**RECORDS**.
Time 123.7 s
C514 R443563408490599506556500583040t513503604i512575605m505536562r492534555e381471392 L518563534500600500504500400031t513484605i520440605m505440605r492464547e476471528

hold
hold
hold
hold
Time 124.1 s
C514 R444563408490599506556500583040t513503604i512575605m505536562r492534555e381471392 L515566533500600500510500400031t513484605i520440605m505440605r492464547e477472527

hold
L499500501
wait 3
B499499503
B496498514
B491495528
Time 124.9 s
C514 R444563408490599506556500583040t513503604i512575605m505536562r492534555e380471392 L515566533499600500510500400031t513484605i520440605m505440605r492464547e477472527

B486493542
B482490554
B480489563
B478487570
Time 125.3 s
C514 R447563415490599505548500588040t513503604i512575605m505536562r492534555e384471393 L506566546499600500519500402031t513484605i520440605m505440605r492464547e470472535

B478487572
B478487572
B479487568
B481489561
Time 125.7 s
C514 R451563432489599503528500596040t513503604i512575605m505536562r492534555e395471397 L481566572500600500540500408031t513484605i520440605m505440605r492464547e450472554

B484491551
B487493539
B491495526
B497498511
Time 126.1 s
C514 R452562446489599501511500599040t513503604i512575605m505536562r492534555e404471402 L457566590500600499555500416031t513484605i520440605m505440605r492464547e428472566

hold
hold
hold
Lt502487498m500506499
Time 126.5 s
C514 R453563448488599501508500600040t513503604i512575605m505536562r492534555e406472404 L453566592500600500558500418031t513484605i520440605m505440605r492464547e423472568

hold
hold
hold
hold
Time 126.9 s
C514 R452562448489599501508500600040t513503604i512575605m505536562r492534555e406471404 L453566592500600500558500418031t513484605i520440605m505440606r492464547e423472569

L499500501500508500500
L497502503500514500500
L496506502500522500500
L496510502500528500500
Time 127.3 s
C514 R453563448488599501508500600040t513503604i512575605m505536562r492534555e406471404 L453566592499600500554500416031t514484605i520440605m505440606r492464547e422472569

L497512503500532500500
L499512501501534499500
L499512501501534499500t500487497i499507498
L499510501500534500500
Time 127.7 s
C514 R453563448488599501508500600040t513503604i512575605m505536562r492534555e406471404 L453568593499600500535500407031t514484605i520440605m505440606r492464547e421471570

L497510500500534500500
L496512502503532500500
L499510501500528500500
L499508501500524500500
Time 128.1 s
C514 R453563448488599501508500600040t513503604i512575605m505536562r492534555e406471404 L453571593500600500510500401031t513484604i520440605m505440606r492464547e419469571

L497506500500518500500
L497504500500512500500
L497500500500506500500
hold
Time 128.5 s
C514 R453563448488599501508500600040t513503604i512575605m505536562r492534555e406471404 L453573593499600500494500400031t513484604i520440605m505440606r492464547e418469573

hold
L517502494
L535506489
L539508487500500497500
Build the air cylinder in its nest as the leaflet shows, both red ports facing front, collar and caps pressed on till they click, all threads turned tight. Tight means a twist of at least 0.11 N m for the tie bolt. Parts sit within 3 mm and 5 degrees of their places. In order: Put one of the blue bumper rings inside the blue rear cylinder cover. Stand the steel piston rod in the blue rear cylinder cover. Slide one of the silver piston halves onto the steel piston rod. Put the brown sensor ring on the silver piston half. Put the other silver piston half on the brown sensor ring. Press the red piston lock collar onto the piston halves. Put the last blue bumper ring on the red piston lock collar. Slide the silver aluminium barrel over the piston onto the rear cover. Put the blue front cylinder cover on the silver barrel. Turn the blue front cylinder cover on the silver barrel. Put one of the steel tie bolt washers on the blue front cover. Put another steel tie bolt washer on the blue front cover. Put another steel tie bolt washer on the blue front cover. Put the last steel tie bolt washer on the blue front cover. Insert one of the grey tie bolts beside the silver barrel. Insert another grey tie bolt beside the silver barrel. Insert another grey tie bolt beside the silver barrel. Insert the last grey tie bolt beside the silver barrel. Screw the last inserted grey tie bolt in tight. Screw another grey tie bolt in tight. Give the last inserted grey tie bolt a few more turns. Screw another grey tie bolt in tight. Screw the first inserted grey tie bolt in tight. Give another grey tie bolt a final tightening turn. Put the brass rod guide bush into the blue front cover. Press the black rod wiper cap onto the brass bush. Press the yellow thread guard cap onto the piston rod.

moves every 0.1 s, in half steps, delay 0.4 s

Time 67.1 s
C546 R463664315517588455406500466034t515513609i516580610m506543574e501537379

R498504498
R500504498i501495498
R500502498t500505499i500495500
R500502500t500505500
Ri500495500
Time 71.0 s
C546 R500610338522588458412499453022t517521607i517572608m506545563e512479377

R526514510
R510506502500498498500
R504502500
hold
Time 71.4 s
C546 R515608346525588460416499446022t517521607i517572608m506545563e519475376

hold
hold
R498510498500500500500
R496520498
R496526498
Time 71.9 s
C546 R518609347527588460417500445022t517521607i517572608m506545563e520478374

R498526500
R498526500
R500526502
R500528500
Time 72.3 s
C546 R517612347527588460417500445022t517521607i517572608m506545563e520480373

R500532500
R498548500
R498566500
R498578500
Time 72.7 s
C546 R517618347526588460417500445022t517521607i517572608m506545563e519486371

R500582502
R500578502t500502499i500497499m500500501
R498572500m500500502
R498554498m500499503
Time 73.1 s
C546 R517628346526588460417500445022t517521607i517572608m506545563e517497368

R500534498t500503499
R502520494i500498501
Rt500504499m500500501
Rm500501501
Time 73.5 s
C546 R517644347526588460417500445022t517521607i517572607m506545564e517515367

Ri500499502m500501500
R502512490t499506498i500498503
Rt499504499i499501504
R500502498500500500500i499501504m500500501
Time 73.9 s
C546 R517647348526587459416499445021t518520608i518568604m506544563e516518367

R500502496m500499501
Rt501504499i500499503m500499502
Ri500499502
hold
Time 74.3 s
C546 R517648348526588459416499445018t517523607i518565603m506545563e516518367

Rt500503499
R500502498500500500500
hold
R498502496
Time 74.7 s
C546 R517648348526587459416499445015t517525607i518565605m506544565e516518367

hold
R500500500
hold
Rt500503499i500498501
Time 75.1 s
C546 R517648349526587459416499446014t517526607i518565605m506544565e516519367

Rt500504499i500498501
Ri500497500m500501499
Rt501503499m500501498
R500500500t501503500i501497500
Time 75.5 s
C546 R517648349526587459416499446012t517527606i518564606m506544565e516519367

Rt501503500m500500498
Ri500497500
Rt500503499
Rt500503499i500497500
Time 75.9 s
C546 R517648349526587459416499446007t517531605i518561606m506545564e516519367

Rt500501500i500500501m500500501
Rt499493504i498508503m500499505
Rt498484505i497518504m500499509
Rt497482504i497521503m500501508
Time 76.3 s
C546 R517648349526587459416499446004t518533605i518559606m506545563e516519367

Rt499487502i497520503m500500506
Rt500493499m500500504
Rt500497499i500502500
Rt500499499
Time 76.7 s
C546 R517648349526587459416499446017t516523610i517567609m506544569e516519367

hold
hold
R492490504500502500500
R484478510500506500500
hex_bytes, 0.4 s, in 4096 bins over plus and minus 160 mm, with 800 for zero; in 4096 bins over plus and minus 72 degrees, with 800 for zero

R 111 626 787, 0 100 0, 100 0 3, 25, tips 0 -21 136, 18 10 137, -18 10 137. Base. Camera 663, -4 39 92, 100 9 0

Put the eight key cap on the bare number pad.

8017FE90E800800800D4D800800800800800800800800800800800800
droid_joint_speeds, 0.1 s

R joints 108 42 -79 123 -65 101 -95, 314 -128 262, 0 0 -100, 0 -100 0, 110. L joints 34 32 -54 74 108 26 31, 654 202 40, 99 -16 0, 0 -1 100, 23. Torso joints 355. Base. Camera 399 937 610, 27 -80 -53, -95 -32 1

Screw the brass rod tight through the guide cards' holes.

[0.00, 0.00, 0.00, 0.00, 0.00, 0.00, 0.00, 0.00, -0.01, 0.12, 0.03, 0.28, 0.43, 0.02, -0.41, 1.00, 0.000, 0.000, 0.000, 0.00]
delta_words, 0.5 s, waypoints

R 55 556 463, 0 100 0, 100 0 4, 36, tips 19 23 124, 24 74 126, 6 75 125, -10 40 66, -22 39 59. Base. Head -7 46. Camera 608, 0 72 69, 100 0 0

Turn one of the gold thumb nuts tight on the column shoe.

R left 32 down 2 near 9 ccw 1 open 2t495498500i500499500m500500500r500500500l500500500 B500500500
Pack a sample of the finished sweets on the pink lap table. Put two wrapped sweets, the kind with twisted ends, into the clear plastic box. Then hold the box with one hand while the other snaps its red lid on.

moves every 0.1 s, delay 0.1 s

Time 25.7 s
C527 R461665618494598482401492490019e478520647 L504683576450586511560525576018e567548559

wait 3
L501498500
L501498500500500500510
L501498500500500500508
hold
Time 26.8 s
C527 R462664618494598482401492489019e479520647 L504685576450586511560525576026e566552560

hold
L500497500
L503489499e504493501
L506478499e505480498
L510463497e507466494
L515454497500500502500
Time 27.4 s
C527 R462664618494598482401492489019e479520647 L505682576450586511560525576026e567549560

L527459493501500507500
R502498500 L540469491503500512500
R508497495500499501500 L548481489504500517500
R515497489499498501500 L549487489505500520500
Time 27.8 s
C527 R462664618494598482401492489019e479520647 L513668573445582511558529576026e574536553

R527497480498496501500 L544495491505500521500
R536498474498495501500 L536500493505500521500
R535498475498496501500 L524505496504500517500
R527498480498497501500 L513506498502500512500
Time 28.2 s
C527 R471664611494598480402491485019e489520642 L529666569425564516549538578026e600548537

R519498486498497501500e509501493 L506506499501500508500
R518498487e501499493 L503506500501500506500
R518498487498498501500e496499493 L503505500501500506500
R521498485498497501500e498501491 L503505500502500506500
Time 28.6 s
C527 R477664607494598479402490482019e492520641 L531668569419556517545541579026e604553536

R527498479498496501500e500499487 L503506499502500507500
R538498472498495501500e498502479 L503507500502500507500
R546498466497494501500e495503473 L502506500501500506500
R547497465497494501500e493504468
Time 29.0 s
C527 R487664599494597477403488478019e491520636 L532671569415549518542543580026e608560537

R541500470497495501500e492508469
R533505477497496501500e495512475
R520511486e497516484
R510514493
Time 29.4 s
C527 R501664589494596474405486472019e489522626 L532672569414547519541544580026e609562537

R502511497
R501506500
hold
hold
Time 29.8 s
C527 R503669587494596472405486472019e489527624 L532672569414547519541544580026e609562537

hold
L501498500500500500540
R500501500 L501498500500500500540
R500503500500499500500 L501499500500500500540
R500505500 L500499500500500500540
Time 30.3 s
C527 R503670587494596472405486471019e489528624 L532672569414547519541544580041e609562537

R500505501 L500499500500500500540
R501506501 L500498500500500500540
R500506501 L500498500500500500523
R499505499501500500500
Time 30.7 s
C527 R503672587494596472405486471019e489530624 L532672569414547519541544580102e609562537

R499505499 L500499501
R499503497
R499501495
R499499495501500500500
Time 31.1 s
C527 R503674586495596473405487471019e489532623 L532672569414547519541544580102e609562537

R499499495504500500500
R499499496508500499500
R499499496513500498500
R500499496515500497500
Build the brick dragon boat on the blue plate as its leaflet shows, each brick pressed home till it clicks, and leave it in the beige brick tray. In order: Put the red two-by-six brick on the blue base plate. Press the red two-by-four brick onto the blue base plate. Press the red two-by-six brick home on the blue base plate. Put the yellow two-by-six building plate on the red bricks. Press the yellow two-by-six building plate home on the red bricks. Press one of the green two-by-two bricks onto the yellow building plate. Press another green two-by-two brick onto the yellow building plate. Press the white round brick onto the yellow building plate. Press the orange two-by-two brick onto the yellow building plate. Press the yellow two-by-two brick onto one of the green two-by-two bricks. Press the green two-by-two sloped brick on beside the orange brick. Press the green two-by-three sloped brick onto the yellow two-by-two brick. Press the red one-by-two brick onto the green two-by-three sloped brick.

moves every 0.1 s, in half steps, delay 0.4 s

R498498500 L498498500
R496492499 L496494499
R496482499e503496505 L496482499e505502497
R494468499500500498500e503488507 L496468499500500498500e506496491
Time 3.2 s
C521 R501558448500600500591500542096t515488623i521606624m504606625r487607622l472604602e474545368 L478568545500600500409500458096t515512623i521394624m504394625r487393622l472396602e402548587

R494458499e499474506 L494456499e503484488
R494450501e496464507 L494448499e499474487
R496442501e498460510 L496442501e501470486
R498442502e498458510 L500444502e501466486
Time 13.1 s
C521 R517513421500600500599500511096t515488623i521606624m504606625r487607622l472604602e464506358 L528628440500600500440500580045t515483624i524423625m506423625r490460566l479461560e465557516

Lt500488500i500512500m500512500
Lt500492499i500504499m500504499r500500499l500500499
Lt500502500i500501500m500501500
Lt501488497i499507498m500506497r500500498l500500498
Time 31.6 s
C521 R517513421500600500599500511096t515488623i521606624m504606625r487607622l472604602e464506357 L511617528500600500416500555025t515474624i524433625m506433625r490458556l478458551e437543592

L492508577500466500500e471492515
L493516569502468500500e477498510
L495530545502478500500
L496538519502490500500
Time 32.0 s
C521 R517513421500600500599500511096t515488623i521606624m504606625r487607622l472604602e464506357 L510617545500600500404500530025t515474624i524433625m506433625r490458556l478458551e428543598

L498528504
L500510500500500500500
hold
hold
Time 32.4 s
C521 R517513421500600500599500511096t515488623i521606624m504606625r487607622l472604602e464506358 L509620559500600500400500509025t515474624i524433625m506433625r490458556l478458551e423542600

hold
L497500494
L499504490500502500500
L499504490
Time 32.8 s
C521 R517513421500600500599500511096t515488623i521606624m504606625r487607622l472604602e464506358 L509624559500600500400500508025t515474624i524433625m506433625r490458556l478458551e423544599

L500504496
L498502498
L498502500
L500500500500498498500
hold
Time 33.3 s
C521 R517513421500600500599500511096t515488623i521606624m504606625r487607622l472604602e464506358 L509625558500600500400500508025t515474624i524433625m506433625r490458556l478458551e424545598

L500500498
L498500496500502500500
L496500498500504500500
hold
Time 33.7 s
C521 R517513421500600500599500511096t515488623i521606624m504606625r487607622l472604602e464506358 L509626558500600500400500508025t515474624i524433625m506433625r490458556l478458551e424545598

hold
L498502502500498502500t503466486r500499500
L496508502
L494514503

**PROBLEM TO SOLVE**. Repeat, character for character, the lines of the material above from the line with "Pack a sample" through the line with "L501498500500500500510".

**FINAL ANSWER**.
Pack a sample of the finished sweets on the pink lap table. Put two wrapped sweets, the kind with twisted ends, into the clear plastic box. Then hold the box with one hand while the other snaps its red lid on.

moves every 0.1 s, delay 0.1 s

Time 25.7 s
C527 R461665618494598482401492490019e478520647 L504683576450586511560525576018e567548559

wait 3
L501498500
L501498500500500500510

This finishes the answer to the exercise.